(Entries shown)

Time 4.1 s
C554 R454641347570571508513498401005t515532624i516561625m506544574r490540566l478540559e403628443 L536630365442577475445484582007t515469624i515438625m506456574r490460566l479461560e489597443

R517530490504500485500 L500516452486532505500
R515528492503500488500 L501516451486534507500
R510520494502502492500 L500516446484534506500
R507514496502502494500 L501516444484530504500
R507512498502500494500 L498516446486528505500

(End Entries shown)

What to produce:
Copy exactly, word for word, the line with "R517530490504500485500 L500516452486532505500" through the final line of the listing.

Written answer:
R517530490504500485500 L500516452486532505500
R515528492503500488500 L501516451486534507500
R510520494502502492500 L500516446484534506500
R507514496502502494500 L501516444484530504500
R507512498502500494500 L498516446486528505500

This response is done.